Since most things are not for free, we may reckon that some kind of tradeoff exists. We hence investigate the empirical runtime of the models. More precisely, we consider the average runtime (in milliseconds) per training iteration as shown in Figures 3.13– 3.17. Results on MSE and NNZ-ratio are very close for different decay types. This changes when we consider the runtime. The experimental results on the synthetic data (Figures 3.13 and 3.14) reveal an ordering of decay and model types. In fact, M2 models have the shortest runtime per iteration, followed by the M1 model, followed by M3 models with regular decay, followed by M3 models with inverse decay. In some cases, the runtime difference between sparse M3 models with rational or exponential decay and M1 is below one millisecond.

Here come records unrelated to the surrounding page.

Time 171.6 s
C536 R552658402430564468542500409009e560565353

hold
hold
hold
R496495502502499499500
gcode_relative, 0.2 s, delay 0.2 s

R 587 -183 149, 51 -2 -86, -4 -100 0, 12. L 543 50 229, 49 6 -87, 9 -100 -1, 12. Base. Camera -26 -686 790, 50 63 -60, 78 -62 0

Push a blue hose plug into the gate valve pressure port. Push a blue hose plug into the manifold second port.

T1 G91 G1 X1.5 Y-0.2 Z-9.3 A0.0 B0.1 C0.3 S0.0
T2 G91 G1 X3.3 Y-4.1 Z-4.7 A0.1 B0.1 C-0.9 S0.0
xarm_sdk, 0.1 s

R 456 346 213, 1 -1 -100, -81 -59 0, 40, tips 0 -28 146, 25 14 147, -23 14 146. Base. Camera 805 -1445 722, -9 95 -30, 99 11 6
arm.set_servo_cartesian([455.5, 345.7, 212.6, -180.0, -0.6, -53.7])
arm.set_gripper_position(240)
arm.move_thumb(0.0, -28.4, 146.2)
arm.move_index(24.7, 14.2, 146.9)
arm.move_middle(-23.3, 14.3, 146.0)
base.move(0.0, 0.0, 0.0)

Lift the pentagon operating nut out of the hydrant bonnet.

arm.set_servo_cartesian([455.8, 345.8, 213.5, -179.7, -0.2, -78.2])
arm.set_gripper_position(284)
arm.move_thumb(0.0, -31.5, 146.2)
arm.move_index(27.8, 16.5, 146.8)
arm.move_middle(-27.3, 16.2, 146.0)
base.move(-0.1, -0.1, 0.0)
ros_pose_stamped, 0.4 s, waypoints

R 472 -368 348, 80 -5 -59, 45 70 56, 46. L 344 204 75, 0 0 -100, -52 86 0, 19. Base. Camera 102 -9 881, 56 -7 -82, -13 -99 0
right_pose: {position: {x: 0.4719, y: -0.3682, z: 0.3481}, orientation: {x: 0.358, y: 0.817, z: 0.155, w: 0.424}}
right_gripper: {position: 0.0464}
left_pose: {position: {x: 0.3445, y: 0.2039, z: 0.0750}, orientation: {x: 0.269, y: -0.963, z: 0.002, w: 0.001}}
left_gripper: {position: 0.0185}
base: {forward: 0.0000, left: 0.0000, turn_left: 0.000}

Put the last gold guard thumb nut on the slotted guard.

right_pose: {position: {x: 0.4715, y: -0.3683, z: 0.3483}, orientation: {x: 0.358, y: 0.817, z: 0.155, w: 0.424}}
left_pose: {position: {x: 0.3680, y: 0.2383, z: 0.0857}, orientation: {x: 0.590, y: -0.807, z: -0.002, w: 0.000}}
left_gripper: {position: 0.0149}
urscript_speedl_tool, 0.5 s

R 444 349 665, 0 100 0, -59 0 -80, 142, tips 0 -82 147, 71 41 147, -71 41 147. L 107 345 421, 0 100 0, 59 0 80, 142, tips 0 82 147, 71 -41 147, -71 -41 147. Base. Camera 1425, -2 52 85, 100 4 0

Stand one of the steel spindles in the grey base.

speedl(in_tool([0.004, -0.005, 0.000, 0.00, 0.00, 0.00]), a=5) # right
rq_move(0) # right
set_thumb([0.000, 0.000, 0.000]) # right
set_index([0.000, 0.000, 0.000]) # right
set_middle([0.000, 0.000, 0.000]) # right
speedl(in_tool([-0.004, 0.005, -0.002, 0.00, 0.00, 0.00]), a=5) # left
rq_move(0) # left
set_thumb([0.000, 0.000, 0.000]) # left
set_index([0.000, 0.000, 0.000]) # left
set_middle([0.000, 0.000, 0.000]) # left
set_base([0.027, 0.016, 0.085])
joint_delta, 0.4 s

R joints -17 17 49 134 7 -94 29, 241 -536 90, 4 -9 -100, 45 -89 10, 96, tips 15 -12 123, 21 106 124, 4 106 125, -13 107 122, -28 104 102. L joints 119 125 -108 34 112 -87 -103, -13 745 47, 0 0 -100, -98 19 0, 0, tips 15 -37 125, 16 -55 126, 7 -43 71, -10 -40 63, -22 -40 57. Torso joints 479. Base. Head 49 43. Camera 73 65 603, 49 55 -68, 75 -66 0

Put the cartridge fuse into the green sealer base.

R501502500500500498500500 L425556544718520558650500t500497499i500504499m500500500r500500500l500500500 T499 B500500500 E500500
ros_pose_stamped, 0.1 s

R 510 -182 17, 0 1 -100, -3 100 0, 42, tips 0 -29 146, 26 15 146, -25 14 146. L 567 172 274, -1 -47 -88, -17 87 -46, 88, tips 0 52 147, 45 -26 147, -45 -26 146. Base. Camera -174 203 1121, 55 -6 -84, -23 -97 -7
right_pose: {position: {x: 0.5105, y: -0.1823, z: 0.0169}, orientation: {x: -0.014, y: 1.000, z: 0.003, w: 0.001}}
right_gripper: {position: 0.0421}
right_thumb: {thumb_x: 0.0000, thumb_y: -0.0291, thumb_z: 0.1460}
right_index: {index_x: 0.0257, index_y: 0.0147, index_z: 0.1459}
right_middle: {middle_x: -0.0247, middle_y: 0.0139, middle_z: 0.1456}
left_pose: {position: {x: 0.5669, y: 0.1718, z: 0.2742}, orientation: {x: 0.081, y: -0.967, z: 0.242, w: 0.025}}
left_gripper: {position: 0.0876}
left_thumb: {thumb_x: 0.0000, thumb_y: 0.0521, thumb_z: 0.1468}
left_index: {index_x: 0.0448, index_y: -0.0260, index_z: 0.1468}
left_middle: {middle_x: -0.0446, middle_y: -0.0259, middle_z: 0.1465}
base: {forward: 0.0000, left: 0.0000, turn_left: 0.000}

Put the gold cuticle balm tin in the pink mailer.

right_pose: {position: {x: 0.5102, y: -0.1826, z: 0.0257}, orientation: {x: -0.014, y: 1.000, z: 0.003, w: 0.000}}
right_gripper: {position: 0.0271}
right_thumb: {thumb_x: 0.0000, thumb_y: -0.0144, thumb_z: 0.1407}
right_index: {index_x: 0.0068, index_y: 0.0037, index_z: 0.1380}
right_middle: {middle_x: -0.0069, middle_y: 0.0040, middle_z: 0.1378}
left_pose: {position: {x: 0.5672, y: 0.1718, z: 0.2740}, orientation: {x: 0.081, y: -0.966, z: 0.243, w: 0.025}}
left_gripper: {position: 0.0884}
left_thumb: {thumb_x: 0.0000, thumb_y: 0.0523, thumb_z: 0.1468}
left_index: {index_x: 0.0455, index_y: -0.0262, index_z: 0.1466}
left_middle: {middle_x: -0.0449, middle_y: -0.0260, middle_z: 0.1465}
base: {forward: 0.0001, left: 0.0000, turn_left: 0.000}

This result is intuitive if one recalls what kind of computation has to be performed for each model. The asymptotic complexity of M1 and M2 models is equivalent, and since arithmetic which involves many zeros can be carried out faster, sparse M2 models are faster than their dense M1 counterparts. On the other hand, M3 models have to “decode” the natural exponential family parameters at runtime and hence suffer from a computational overhead. Regular decay types assign the coefficient ≈ 0 to parameters which are far from the parameter at time t. Hence, decoding their natural parameters enjoys the same effects which make M2 models faster than M1 models. Inverse decay types assign non-zero weights to almost all preceding parameters and are hence inherently slower than reparametrizations with regular decay. This behavior can be observed in all experiments on synthetic data, no matter if we treat the runtime as a function of the regularization weight, as a function of the redundancy, or as a function of the models depth.

But in some cases, the order is not preserved, e.g., models with regular decay can sometimes be slower than models with inverse decay. This can be explained with the rather shallow depth of our real-world models (T = 12), since a higher depth implies a larger performance penalty for inverse decay types.

More surprising is that in some cases, M3 models are actually faster than M1 and even M2 models on the real-world data. This signifies that the parameters learned by M3 models may ease the computation of loopy belief propagation in some undiscovered way—at least on our real-world data. However, we cannot preclude the possibility that this behavior is triggered by imperfections in the real-world data which are not present in the synthetic data.

To sum up, the theoretical runtime penalty of M3 models can be observed in our experiments. In many cases, this penalty amounts to a few milliseconds, and in some other cases, the penalty is not existing at all. Our reparametrized models are thus a practical alternative to classic undirected models.